Kampung mungil yang bernama Riangsunge itu pun bergetar mengikuti irama tabuhan gong dan gendang bersama pekikan penari Hedung  dari desa Lamaole yang menyambut datangnya  rombongan Pemkab Flotim, Camat Solor Barat bersama duta-duta desa/kelurahan se-Kecamatan Solor Barat  dan warga Kelurahan Ritaebang  yang berjalan kaki mengitari pantai Ritaebang hingga di obyek wisata Pantai Riangsunge itu. Menghantar barisan panjang berbusnakan tenunan khas Solor Barat sampai gapura penyambutan, penari Hedung asuhan Kades Matilde Keban tersebut meramaikan suasana pantai berlautkan gulung gemulung itu.

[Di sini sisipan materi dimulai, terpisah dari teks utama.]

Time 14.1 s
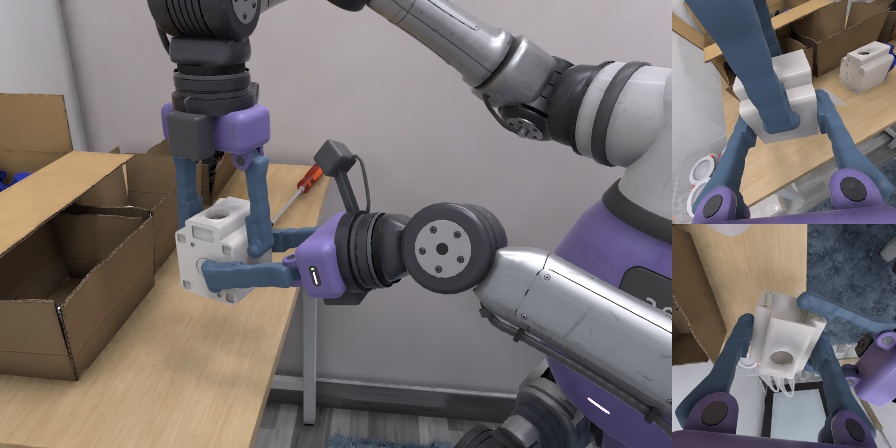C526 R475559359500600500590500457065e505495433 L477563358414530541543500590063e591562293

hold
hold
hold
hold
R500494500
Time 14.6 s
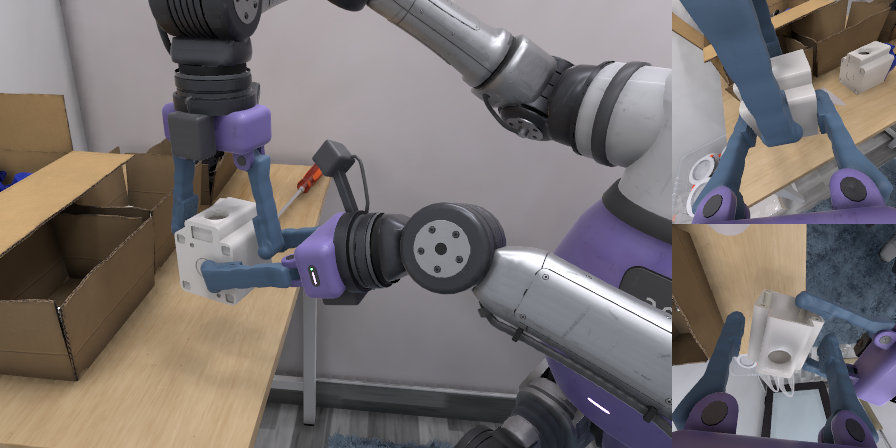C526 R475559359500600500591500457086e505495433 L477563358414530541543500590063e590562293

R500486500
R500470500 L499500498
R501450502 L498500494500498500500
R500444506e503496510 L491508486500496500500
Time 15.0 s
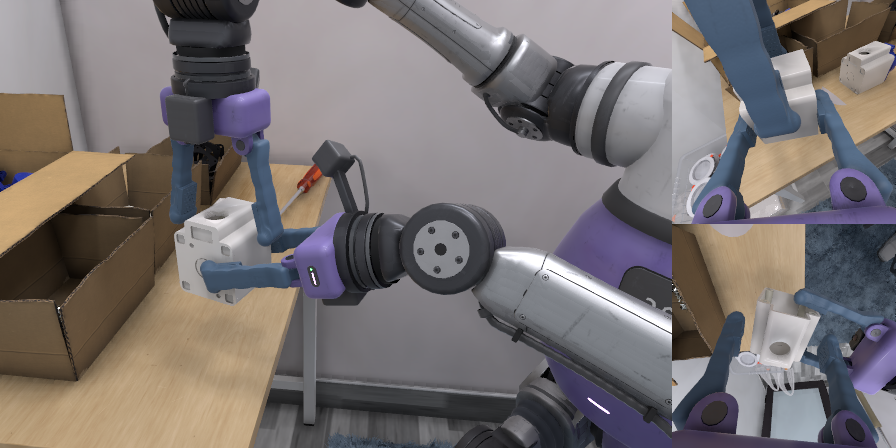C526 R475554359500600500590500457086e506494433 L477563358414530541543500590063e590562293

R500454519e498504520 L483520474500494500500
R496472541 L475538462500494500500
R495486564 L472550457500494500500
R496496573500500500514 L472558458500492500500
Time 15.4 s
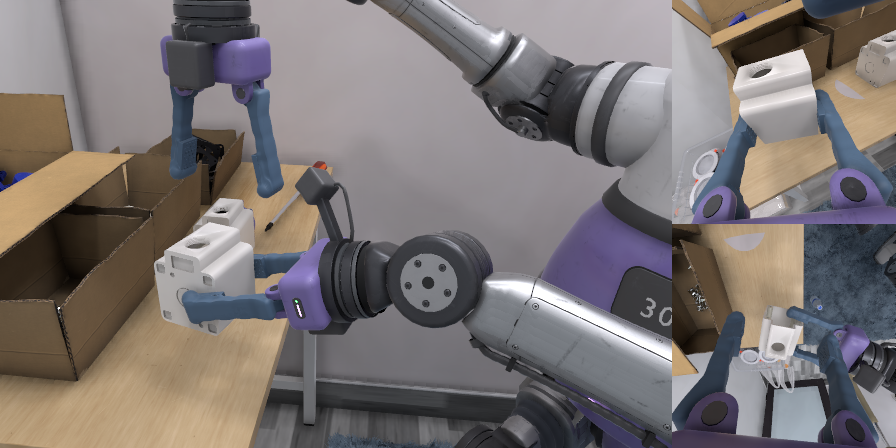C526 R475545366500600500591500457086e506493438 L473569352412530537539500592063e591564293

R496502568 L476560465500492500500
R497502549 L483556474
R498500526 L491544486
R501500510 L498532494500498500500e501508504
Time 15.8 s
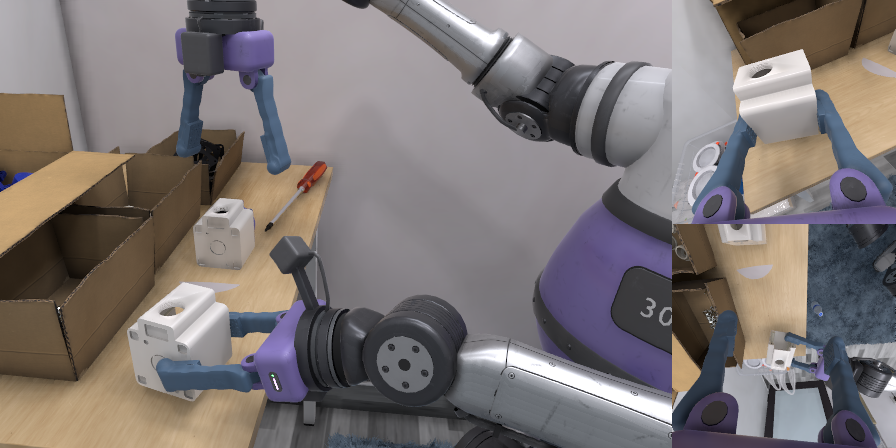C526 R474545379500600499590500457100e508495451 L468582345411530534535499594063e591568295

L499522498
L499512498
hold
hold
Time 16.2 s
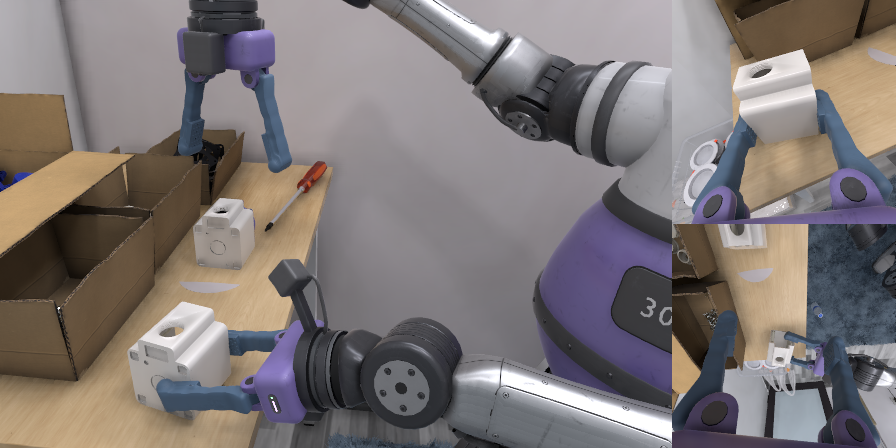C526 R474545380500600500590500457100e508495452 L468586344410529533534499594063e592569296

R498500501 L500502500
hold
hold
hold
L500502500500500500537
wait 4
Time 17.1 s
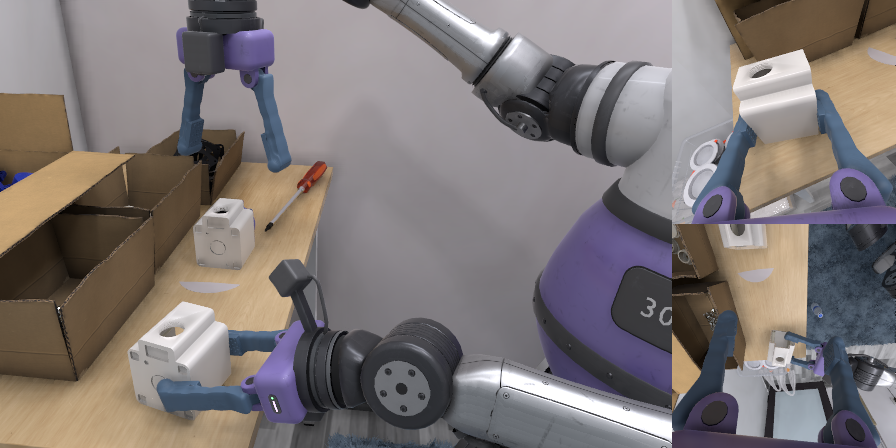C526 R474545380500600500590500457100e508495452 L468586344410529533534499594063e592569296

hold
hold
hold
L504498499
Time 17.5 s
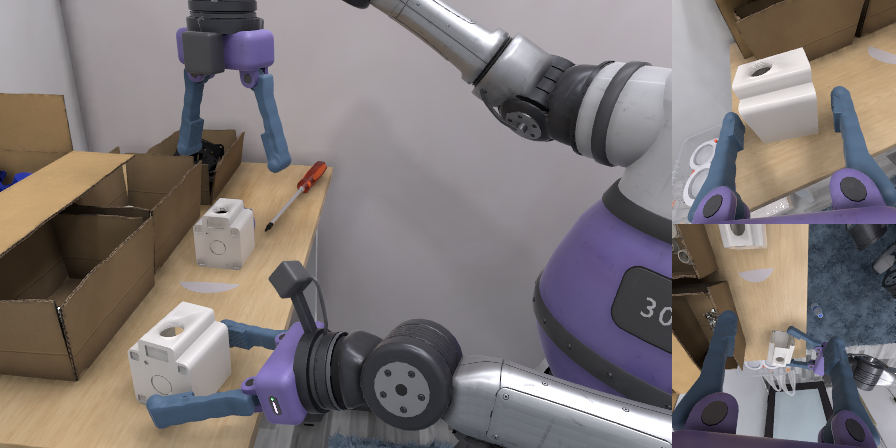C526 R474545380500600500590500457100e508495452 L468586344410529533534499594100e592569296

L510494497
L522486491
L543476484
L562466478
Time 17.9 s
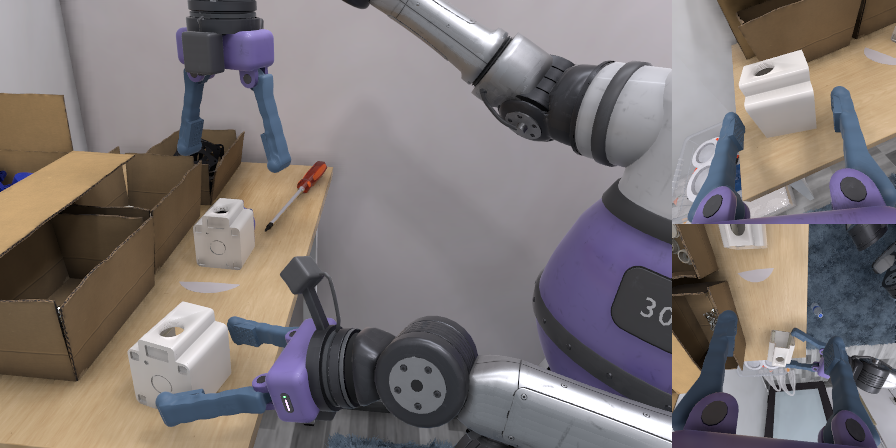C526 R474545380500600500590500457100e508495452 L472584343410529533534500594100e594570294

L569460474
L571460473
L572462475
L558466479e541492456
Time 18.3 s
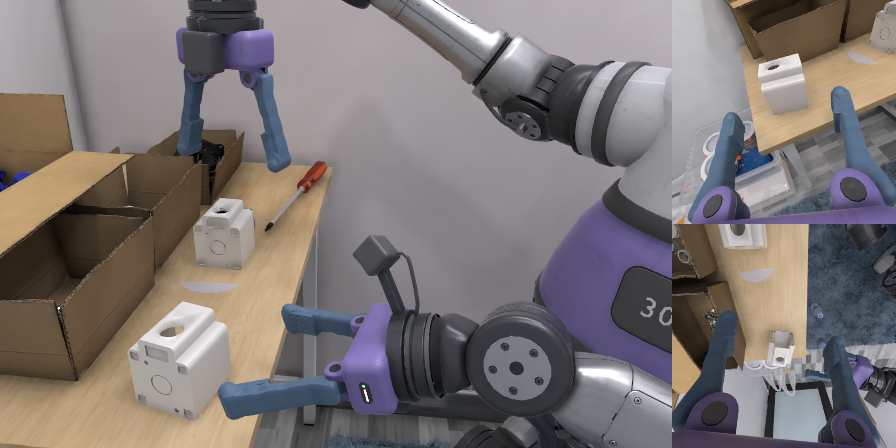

Seiring memudarnya sunset di sore itu, barisan Asisten Bidang Perekonomian Setda Flotim, Dominikus Demon dijemput dengan gerak tari bersyair (Wede) oleh  tarian  Sanggar Seni dan Budaya Bunga Lolon Goka, Desa Tanalein. Sanggar ini pun kembali menurunkan penari putri dalam gerak tari bersyair yang menceritakan kisah petik patah (panen).

Menjemput gelap yang mempesonakan di obyek wisata Pantai Riangsunge itu, alunan merdu barisan lansia  Gleda Watonerin dari desa Balaweling I ,melenyapkan letih yang perlahan menggigit. Gaya khas Dominikus K.Sogen dalam menggetarkan karkas mengiringi vokalis tua dalam grup musik Gleda Watonerin meramaikan susana dirangakain acara pembukaan HUT Sumpah Pemuda ke-90 Tingkat Kecamatan Solor Barat dan Gerakan Promosi Obyek Wisata Pantai Riangsunge itu.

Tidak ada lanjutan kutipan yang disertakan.